It has been a month since GitHub launched the Copilot service. This AI programming tool is trained based on trillions of publicly available codes extracted from GitHub and English examples. It can automatically complete entire lines of code or entire sections of functions, generate corresponding codes based on comments, write tests, and quickly find solutions. The alternative method of the problem has brought a great efficiency improvement. However, since the official announcement a month ago, discussions about copyright, open source licenses, privacy and security have never ceased.

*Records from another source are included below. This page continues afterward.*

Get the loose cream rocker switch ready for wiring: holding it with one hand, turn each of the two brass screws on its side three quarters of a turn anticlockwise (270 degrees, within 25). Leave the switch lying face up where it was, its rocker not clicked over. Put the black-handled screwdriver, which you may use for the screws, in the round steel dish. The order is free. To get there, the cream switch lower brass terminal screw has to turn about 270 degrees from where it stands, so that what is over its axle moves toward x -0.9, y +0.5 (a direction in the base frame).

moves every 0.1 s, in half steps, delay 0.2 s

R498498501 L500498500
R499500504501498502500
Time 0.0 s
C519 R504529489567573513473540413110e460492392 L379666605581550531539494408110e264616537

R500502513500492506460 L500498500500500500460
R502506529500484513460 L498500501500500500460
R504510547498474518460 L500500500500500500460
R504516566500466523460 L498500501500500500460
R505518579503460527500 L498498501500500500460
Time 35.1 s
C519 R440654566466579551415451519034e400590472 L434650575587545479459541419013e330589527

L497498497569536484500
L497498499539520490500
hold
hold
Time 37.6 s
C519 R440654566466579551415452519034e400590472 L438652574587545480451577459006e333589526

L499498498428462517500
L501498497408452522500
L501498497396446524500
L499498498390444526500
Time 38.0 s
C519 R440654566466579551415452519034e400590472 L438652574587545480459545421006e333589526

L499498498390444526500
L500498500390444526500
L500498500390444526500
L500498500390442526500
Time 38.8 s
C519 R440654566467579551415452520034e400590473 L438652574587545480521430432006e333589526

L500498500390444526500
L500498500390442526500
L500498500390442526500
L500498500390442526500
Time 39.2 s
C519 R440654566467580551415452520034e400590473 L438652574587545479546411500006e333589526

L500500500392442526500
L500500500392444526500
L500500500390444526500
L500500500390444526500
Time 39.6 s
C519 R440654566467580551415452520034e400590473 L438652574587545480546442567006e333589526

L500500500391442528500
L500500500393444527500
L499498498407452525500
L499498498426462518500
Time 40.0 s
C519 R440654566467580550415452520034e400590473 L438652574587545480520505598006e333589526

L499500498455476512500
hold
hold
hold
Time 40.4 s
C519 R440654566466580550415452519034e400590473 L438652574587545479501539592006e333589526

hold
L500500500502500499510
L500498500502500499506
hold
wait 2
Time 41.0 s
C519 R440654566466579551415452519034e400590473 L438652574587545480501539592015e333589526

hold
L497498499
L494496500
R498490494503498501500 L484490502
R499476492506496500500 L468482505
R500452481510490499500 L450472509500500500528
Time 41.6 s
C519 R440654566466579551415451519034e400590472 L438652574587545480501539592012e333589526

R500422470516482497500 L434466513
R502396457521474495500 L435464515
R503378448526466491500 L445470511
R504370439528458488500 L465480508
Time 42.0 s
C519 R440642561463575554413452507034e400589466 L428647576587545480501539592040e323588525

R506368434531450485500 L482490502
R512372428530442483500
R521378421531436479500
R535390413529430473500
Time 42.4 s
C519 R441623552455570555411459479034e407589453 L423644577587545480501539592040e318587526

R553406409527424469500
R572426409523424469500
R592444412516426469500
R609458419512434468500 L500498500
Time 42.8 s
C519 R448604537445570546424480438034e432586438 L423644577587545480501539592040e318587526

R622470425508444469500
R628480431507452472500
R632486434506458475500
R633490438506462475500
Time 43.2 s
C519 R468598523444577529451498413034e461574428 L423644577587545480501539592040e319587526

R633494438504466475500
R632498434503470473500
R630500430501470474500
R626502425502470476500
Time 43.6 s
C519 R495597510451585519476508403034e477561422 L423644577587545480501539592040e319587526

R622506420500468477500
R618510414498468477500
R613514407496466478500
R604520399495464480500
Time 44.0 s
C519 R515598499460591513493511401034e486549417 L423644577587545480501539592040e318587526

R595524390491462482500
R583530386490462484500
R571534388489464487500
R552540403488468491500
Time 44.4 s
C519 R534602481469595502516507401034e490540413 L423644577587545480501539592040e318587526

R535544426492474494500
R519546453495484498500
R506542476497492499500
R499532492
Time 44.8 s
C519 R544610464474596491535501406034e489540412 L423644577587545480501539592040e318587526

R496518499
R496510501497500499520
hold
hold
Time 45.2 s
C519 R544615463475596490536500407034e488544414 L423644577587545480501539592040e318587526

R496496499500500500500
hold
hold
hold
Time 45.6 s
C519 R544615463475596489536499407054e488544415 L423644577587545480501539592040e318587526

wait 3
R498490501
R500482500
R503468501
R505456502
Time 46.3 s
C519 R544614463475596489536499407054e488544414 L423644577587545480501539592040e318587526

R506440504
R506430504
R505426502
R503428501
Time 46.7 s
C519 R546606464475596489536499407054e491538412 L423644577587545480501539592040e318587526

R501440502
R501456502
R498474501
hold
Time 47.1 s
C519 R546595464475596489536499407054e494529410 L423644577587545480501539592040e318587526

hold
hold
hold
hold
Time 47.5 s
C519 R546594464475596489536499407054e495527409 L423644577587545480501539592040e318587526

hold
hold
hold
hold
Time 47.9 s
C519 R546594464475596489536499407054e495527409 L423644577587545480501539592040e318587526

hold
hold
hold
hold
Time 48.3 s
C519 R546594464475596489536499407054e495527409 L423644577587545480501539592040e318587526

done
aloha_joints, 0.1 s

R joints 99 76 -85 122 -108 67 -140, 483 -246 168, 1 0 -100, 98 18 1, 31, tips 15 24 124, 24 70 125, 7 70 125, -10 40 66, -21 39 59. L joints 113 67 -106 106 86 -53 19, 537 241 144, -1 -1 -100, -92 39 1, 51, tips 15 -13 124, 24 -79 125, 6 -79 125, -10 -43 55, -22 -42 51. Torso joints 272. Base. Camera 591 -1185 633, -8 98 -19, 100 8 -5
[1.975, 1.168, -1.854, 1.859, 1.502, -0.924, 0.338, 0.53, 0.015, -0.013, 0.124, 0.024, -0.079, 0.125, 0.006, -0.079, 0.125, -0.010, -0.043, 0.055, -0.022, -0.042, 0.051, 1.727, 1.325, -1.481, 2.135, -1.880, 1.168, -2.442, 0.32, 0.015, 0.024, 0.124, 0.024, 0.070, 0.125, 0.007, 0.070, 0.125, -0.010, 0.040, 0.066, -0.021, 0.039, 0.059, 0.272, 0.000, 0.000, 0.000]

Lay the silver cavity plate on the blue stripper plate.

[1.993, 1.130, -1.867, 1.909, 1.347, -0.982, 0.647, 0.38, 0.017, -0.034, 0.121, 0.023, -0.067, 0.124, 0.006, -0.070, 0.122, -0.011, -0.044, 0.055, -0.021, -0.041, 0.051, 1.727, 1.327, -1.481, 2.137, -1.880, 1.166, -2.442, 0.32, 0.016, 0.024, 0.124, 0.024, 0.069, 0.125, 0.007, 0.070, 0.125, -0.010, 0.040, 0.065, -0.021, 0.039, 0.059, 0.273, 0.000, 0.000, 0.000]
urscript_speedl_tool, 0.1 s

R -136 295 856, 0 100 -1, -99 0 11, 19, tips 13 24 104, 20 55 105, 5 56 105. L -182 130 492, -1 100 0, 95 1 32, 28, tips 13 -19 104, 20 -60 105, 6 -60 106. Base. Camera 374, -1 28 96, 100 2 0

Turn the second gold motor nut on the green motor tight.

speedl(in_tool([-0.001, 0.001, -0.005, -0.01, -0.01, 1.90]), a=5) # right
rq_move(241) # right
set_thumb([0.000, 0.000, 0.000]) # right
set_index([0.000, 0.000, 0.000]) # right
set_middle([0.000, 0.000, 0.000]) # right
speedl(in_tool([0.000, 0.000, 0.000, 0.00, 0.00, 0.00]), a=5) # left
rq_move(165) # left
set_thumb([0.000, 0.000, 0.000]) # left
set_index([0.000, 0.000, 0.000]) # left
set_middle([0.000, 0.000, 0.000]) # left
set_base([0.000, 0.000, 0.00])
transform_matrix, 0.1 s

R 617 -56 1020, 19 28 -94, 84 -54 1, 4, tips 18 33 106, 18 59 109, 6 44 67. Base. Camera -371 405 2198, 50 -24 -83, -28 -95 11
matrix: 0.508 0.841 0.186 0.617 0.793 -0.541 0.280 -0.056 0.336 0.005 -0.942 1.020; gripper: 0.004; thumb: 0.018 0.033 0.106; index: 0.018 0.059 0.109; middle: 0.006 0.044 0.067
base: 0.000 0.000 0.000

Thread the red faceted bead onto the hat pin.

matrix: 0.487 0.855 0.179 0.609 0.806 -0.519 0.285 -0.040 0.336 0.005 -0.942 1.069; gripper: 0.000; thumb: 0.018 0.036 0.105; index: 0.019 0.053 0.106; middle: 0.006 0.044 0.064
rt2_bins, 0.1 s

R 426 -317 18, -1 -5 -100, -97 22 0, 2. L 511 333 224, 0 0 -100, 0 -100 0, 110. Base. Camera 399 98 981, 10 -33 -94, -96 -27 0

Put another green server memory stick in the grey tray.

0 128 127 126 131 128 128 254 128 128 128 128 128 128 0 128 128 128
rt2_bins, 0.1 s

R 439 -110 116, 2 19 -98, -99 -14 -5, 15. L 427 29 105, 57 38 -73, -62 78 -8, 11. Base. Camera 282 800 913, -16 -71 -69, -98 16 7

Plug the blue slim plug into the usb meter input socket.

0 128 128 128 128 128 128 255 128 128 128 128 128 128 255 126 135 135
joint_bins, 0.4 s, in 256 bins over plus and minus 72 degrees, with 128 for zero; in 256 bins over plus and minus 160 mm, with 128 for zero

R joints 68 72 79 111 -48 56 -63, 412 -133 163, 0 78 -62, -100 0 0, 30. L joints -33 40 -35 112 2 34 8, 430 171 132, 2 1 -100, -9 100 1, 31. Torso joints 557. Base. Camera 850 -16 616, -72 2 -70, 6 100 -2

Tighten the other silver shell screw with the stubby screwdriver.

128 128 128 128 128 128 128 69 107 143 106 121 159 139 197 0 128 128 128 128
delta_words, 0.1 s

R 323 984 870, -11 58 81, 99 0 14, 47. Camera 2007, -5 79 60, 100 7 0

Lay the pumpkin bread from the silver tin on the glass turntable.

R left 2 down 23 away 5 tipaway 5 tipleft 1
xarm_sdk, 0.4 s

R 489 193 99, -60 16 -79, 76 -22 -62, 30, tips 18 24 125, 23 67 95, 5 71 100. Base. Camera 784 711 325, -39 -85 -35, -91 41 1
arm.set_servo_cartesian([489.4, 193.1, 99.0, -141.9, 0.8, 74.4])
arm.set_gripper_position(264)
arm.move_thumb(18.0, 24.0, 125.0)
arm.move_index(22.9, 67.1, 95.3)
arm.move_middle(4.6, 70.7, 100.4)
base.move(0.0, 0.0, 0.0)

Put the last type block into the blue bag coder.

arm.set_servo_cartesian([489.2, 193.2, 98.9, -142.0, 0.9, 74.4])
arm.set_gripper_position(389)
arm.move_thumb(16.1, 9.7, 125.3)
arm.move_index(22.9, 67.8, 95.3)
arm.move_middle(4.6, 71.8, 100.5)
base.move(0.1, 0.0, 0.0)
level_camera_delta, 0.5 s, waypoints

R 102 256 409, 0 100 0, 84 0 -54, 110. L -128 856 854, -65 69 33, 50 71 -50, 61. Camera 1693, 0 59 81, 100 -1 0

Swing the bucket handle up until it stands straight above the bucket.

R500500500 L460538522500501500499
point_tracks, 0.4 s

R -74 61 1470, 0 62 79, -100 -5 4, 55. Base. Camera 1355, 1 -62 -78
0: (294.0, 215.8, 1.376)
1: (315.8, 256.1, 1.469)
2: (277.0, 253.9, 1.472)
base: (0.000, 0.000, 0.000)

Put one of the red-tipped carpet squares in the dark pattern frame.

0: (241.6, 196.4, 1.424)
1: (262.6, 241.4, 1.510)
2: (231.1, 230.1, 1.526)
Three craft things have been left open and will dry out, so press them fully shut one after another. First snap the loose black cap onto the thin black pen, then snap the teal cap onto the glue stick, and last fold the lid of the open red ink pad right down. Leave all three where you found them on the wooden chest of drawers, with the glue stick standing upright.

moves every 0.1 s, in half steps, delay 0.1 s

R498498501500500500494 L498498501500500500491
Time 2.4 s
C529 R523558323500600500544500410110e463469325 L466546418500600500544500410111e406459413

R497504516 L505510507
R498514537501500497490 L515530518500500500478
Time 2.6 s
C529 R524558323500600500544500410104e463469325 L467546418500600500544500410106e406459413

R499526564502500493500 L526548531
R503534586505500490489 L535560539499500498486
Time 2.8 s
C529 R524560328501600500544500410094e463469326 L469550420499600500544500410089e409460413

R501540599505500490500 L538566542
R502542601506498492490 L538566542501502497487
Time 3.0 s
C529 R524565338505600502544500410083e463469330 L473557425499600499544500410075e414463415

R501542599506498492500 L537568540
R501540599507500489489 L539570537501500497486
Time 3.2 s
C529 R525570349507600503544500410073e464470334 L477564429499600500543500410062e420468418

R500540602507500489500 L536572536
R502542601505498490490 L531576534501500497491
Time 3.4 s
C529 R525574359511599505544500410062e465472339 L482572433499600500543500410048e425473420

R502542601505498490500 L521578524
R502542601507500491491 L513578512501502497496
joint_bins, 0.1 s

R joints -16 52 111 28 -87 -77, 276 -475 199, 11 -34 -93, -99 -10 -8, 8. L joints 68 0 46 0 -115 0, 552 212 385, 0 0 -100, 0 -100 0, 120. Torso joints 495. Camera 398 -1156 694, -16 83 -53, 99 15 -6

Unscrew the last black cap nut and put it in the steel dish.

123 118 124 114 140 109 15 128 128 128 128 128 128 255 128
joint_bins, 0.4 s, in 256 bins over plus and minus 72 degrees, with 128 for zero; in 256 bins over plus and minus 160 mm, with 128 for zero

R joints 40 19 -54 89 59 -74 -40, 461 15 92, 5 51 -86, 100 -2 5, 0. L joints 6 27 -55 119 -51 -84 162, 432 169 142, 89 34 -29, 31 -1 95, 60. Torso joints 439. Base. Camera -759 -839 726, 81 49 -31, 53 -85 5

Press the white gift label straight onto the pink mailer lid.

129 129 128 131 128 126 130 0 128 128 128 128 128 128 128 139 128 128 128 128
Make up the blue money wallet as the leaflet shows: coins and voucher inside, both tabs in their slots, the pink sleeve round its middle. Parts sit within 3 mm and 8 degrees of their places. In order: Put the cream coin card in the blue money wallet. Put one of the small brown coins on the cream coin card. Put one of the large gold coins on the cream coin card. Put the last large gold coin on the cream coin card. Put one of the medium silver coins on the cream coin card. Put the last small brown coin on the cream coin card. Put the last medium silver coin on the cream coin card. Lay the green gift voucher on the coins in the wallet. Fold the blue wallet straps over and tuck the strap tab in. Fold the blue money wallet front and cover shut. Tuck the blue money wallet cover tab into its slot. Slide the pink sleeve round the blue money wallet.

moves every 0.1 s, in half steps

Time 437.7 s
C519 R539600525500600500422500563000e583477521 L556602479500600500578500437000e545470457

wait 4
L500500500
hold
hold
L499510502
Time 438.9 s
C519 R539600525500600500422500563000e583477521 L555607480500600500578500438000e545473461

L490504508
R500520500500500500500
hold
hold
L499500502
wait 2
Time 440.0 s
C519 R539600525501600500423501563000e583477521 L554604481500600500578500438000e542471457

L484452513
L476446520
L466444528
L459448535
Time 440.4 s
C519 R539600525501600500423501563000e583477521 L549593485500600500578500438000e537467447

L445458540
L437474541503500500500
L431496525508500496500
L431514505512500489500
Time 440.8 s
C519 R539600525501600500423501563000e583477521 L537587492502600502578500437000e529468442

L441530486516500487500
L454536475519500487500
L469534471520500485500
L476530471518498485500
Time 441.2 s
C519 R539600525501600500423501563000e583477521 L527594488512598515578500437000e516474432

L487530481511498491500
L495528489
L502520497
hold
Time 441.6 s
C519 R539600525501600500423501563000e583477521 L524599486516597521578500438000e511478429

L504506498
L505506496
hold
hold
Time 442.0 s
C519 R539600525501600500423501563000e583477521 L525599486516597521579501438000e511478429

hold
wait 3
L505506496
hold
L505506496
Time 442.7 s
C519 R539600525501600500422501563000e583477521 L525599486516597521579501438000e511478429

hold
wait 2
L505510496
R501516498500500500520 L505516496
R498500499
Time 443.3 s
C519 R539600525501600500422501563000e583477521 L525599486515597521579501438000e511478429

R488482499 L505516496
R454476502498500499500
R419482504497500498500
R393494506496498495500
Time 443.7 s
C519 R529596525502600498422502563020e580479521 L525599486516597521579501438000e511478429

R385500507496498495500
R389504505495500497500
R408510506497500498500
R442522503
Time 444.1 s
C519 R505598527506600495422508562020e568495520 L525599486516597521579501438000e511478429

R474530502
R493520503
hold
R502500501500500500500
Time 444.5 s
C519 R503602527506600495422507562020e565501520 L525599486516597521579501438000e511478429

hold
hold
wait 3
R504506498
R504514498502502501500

Recently, the Free Software Foundation (FSF) also expressed doubts and solicited white papers to discuss the philosophical and legal issues of Copilot.
The Free Software Foundation is a private non-profit organization dedicated to promoting free software. Its main job is to run the GNU project and develop more free software. Since the mid-1990s, employees and volunteers of the Free Software Foundation have mainly worked on the legal and structural issues of the free software movement.
FSF Licensing Compliance Manager Donald Robertson pointed out in a blog that Copilot is unacceptable and unjust . It needs to run non-free/free software (such as Visual Studio or a part of Visual Studio Code), and Copilot is a Service as a Software Substitute, which is based on the calculation of others.
FSF said that the use of Copilot for freely licensed software has an impact on a large part of the free software community: developers want to know whether training neural networks on their software is a fair use; others who are interested in using Copilot want to know from GitHub Whether the code fragments and other elements copied in the hosted repo will cause infringement; even if these are legally reasonable, the developer also wants to know whether a proprietary software company uses the developer’s work to build a service, whether there is a fundamental infringement fair.
In order to help the community get the answers it needs, and seek the best opportunity to defend user freedom in this area, FSF announced that it will fund a white paper solicitation to solve Copilot, copyright, machine learning, and free software issues. The FSF stated that it will read the submitted white papers and select white papers that help clarify the issues for publication. The published articles will receive a $500 bonus. The deadline is August 23, 2021.
In addition, FSF lists some questions of interest:
- Does Copilot's training based on public repositories violate copyright? Is it fair use?
- How likely is the output of Copilot to cause an actionable infringement claim for GPL licensed works?
- How can developers ensure that their copyrighted code is not affected by Copilot?
- Is there a way for developers who use Copilot to comply with free software licenses, such as GPL?
- If Copilot learns the code covered by AGPL, does Copilot violate AGPL?
- If the code generated by Copilot does cause an infringement of a free software licensed work, how can the copyright owner detect such an infringement?
- Is the artificial intelligence/machine learning model produced by machine learning a compiled version of the training data, or something that users can modify through further training, such as source code?
-Is the AI/ML model trained by Copilot copyrighted? If yes, who owns the copyright?
- Should ethics advocacy organizations like FSF advocate for changes to copyright laws related to these issues?
Regarding the FSF's protest, GitHub expressed its willingness to be open to any issues. "This is a new field, and we look forward to participating in discussions on these topics with developers, leading the industry to develop appropriate standards for training AI models.